深いトコロを「伝える技術」 (4)

菊間千乃さん:思いを込めた「遺言書」で相続トラブルを防ぐ

執筆者:フォーサイト編集部 2025年2月11日
タグ: 日本
遺言書は家族に対する人生最後のラブレター(写真は本人提供)

――遺言書は人生最後のメッセージを伝える大事な書類ですが、実際に書いたことある人は少ないように思えます。

 遺言書は、被相続人(亡くなった方)の方が、自分の想い通りの遺産相続を実現するため、そして、遺された家族が争うことなく、速やかに相続手続きを進めることができるようにするために、作成しておくとよい書類です。

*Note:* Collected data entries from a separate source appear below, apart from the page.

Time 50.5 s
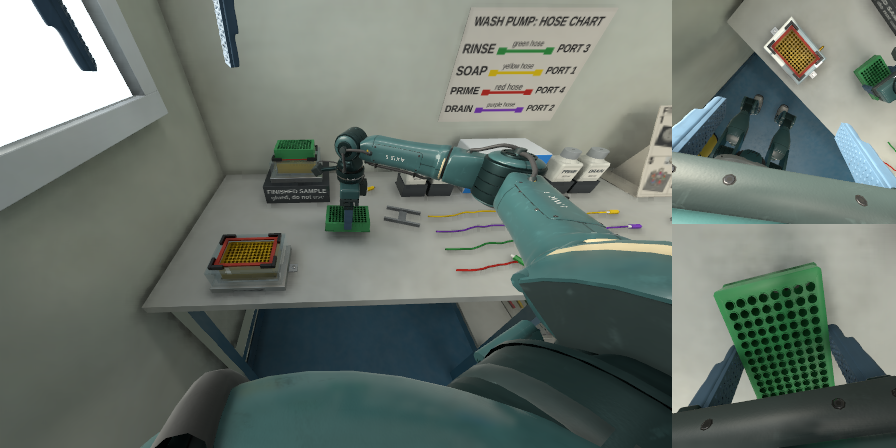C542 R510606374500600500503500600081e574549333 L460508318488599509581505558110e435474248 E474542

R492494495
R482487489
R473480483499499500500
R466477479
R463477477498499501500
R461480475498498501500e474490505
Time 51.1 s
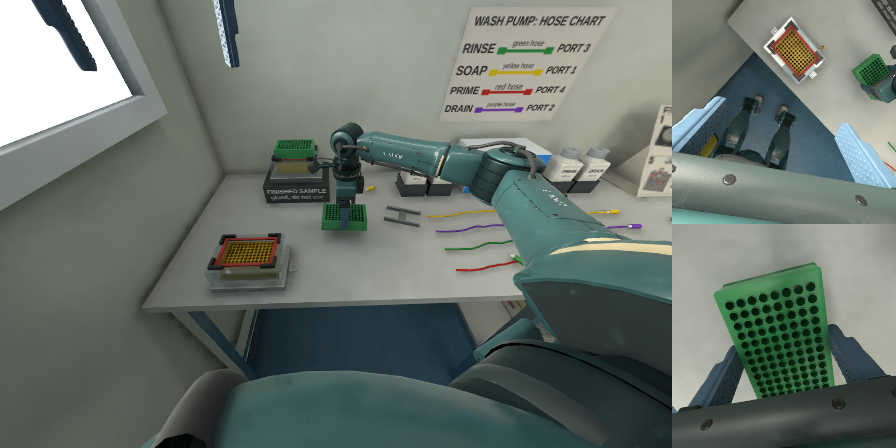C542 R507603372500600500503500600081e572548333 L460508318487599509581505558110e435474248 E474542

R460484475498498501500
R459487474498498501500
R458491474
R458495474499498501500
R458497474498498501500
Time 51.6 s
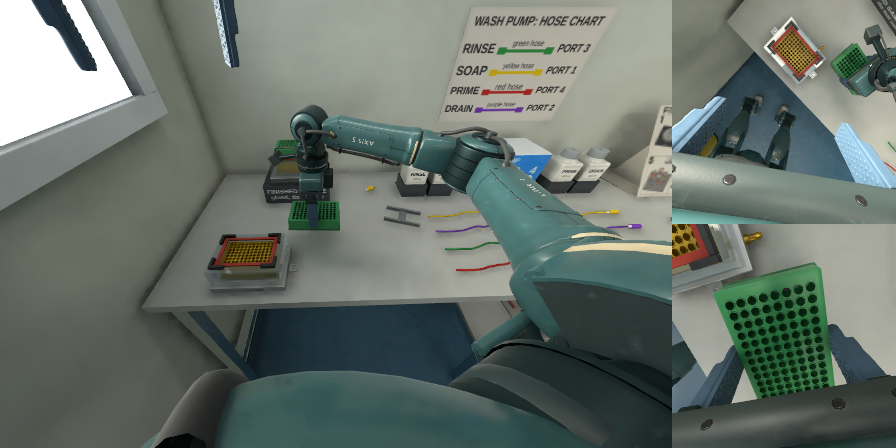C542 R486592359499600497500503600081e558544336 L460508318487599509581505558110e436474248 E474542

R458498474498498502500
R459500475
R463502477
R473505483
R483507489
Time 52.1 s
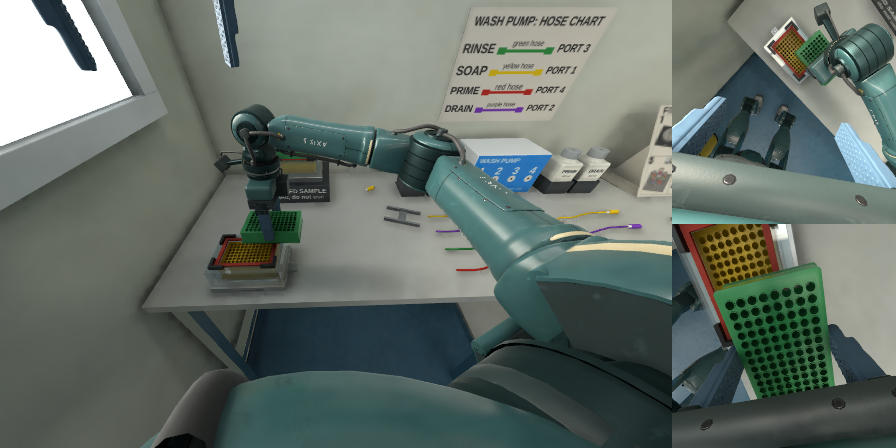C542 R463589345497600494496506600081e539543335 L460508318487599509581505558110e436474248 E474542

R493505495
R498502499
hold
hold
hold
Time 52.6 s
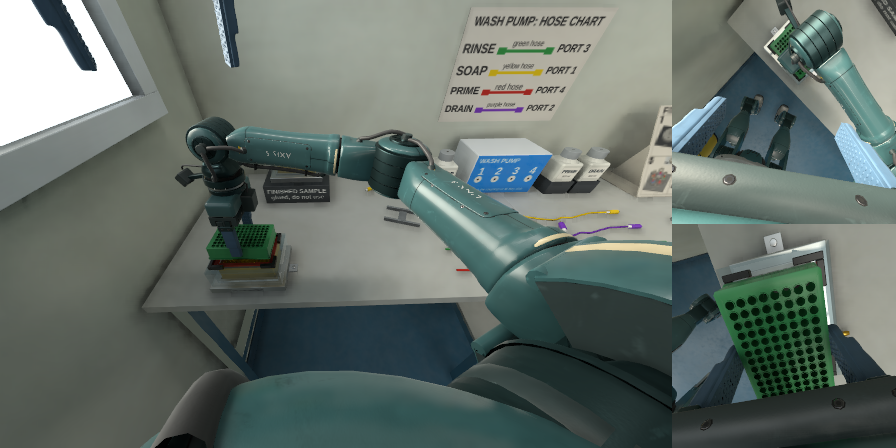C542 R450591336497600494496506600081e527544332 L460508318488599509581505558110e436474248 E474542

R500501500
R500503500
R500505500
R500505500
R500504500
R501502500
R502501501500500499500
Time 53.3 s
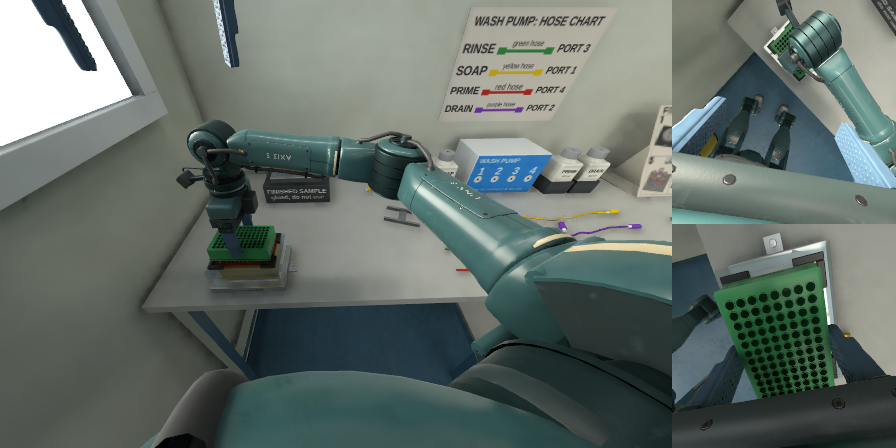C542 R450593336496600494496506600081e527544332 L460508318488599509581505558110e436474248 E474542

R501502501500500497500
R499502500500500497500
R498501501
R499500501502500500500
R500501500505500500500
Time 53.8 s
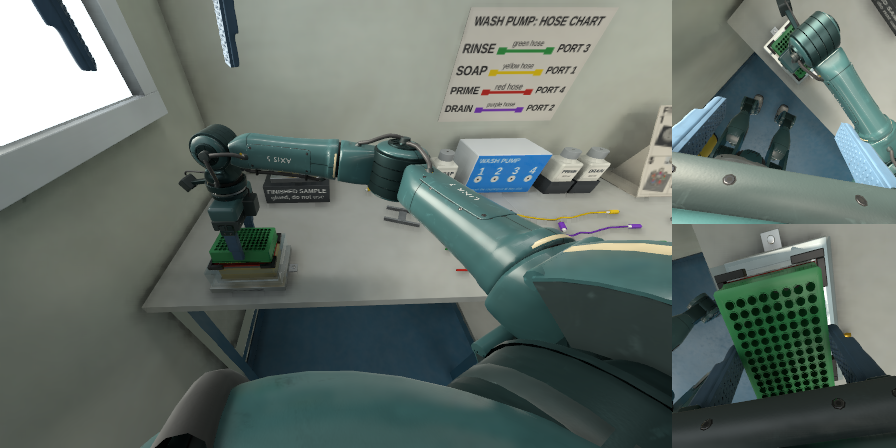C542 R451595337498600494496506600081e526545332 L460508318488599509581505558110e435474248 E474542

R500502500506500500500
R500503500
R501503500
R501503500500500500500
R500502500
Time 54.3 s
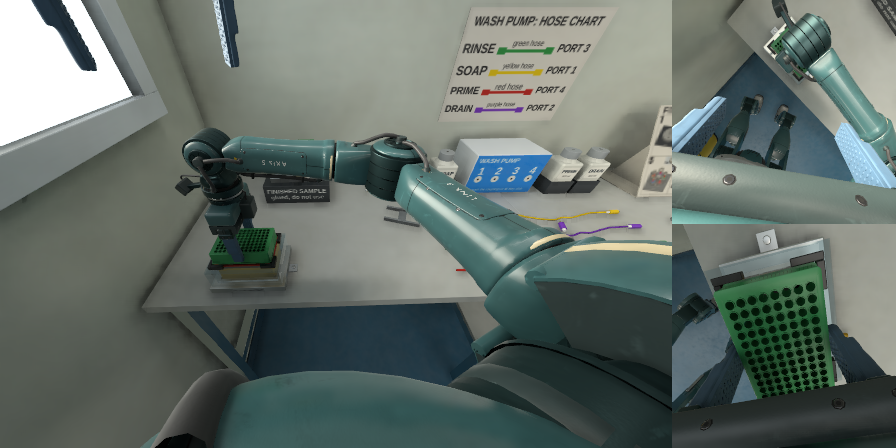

 特に遺産を法定相続分に従って分けたくない場合は、遺言書を書いておく必要があります。例えば、相続先の子供たちが2人兄弟で、一方に多く財産を残したい、自治体や特定非営利活動法人(NPO法人)など自分の思いを実現してくれるような組織に遺贈寄付したい場合などは、遺言書を作成することで、自分の意思通りの相続が行われる可能性が高くなります。

 一方で、被相続人の想いのままに、法定相続とは異なる内容だけが書かれた遺言書を作成しても、私の実務の経験上、高い確率で、遺族間の遺産を巡るトラブルに発展してしまうのではないかと思います。

著書に『おひとりさま・おふたりさまの相続・終活相談』がある菊間千乃氏は、弁護士として多くの相続案件に携わってきた。遺言書は「最後のラブレター」だという菊間氏に、法的拘束力を持ちながら、自分の意思をしっかりと伝える遺言書の書き方について話を聞いた。